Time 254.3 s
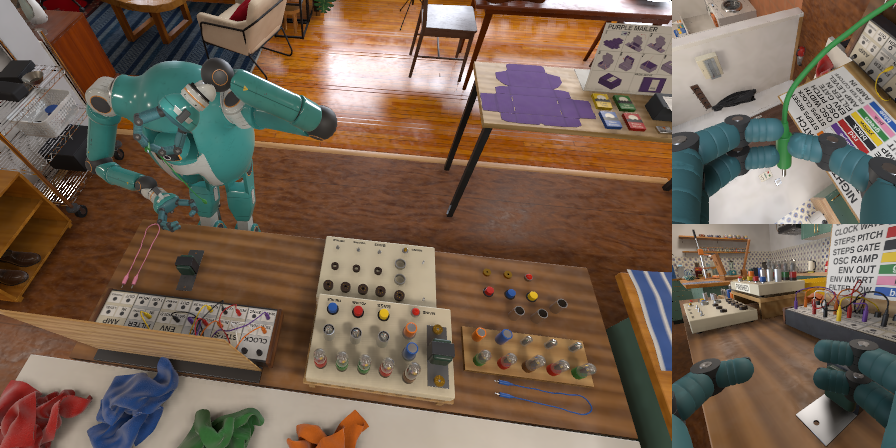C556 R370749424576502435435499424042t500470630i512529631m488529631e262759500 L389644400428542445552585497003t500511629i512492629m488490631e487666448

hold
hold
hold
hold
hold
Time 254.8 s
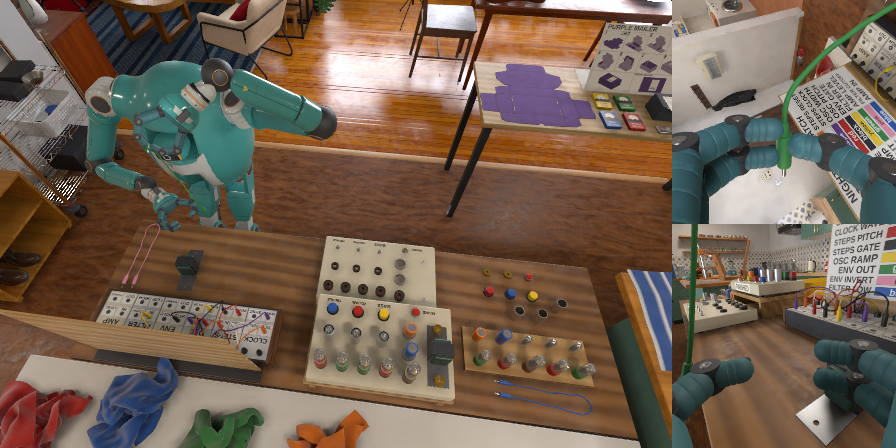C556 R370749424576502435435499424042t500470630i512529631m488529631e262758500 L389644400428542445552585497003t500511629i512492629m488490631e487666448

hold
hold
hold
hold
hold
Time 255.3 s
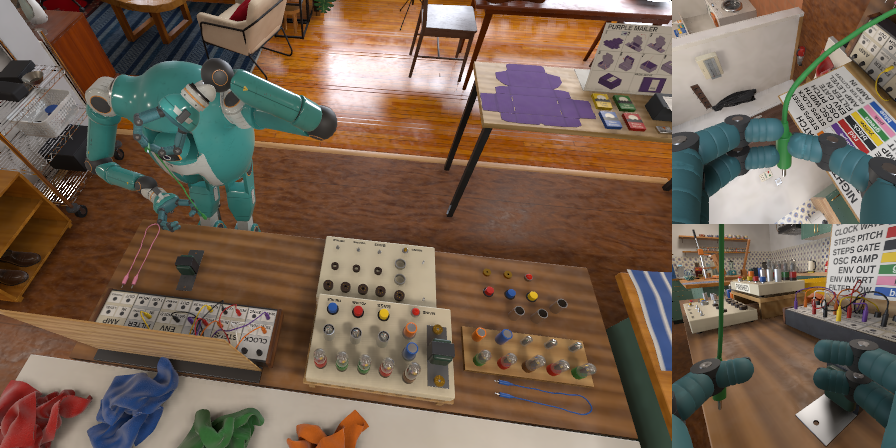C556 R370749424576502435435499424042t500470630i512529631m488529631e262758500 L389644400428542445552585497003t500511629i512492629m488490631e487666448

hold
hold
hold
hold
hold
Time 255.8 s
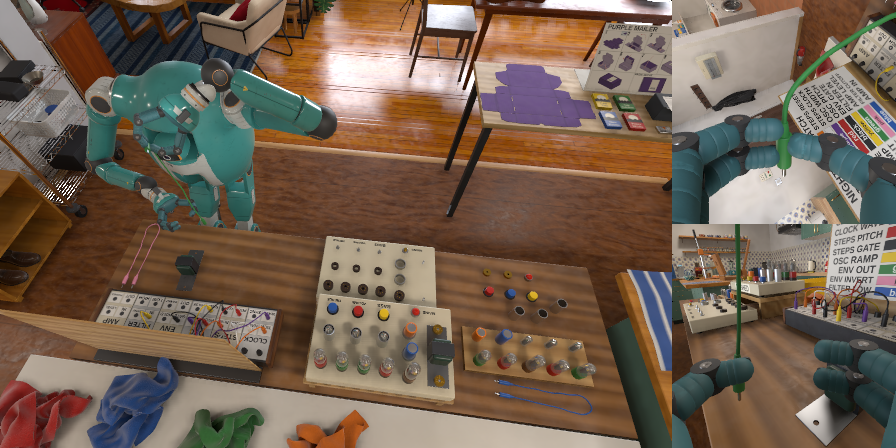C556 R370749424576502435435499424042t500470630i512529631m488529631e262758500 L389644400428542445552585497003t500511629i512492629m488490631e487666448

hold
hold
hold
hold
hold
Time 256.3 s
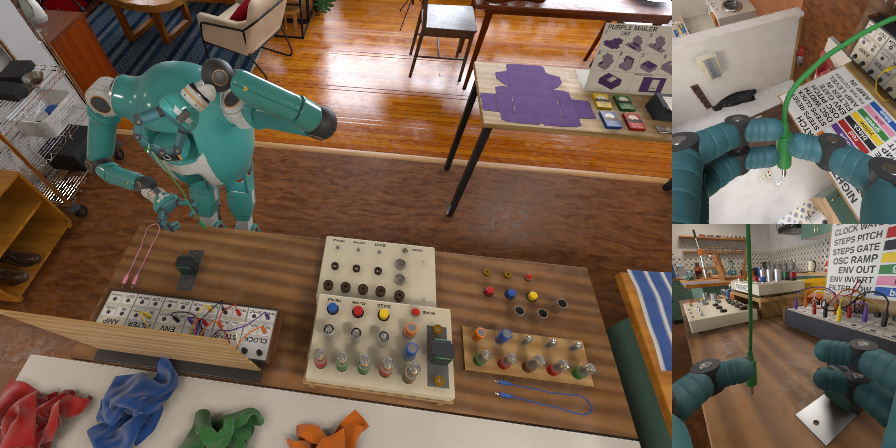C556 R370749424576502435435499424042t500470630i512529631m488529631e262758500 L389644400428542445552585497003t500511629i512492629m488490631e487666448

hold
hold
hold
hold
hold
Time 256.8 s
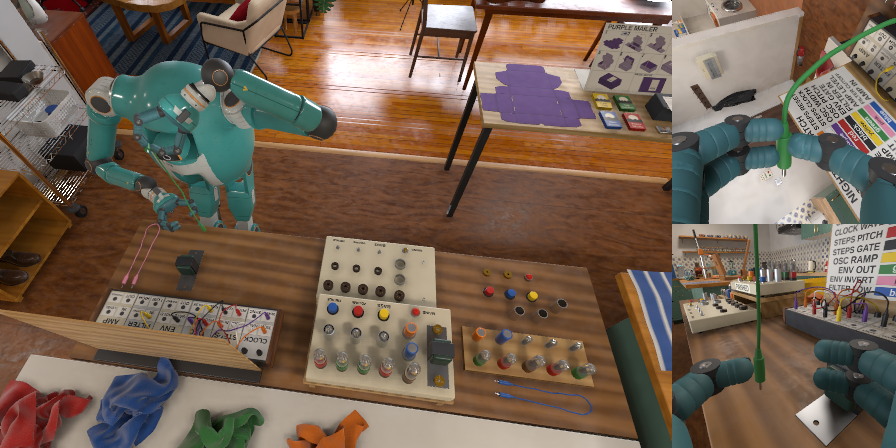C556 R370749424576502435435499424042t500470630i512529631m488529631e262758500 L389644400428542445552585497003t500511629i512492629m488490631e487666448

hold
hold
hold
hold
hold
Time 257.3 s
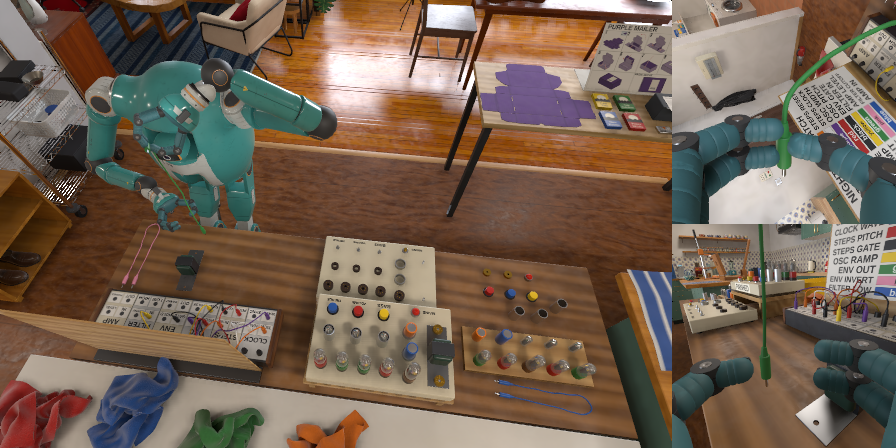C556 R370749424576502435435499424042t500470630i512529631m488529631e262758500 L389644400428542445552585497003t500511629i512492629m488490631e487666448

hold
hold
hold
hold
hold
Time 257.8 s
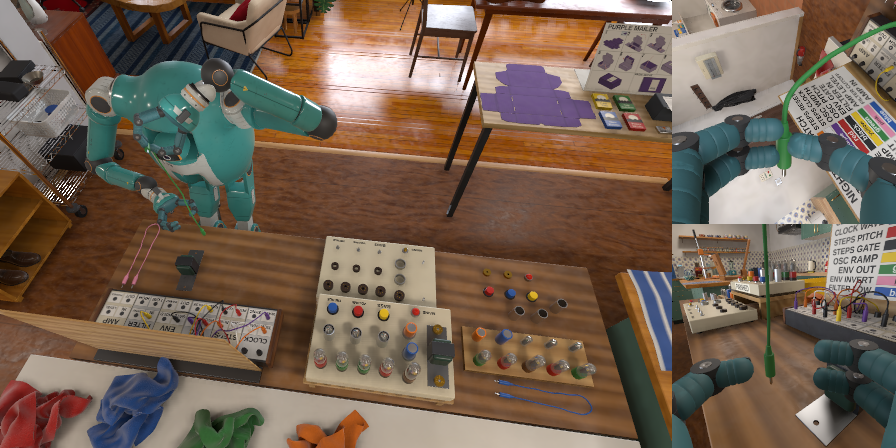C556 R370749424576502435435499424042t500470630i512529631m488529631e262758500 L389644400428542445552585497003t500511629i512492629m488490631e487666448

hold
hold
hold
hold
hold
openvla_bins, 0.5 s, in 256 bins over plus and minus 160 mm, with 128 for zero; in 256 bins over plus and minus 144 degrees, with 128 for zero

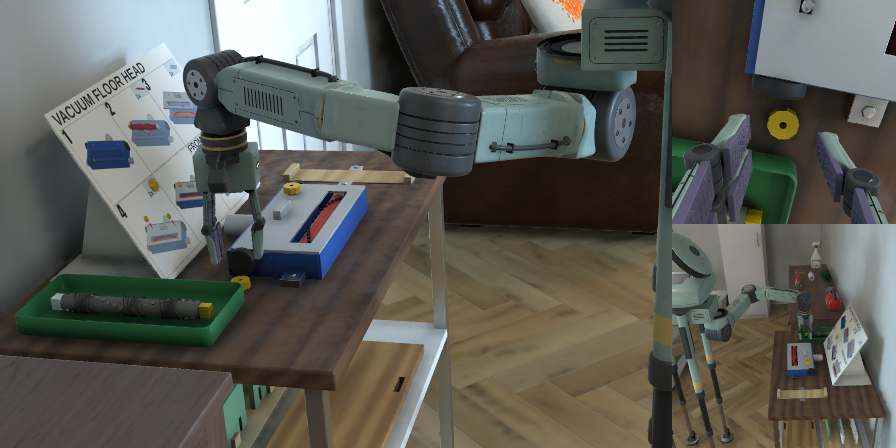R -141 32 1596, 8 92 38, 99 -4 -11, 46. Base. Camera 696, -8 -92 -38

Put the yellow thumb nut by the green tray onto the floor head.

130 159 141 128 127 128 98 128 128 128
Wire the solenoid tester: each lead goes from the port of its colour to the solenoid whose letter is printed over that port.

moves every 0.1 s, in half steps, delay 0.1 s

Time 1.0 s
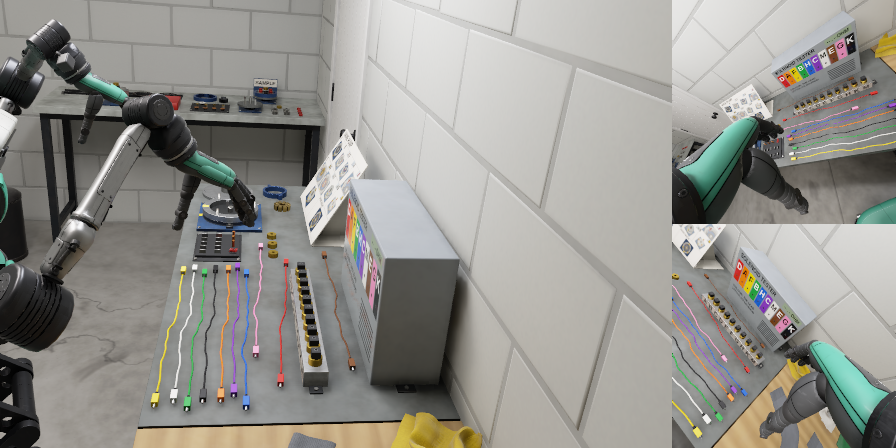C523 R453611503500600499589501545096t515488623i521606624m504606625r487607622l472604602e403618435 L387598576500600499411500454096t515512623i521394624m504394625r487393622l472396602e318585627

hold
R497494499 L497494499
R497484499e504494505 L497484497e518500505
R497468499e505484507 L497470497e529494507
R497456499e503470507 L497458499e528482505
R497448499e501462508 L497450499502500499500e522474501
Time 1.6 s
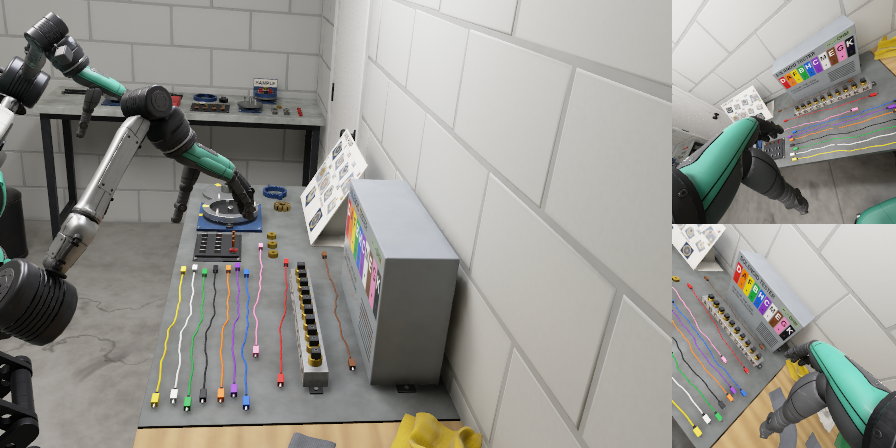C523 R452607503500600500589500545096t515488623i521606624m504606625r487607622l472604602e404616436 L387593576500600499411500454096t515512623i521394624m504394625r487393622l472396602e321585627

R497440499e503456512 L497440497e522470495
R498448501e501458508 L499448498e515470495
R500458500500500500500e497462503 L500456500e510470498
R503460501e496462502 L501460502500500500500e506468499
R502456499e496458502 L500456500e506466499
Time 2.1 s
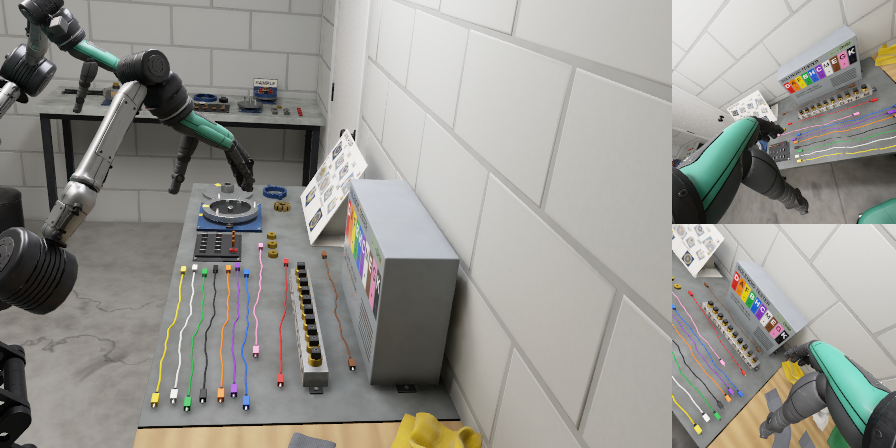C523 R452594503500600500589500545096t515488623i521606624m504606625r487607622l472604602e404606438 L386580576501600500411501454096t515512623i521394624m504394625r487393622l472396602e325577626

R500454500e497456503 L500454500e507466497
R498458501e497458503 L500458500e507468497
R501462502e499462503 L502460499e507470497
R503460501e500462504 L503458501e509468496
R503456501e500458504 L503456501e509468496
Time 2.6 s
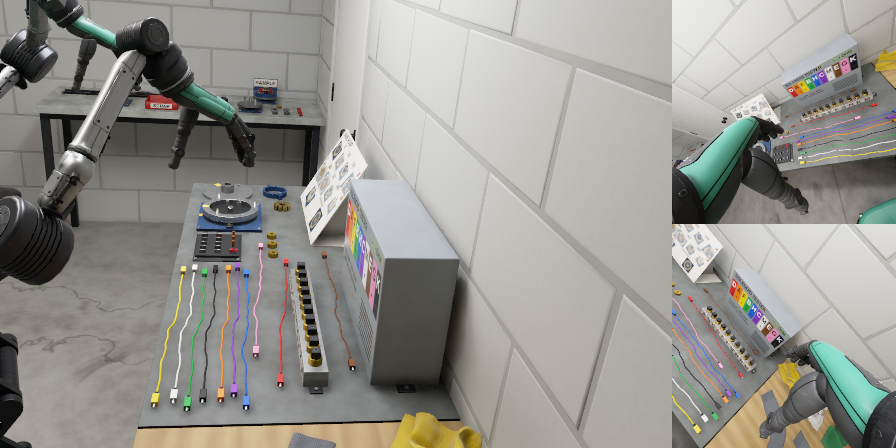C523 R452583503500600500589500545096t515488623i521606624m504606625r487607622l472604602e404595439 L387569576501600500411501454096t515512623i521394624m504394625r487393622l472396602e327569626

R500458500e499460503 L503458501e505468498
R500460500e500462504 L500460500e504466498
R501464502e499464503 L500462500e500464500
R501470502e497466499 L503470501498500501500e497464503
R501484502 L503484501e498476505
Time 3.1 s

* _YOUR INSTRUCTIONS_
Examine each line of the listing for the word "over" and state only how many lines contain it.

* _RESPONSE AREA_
2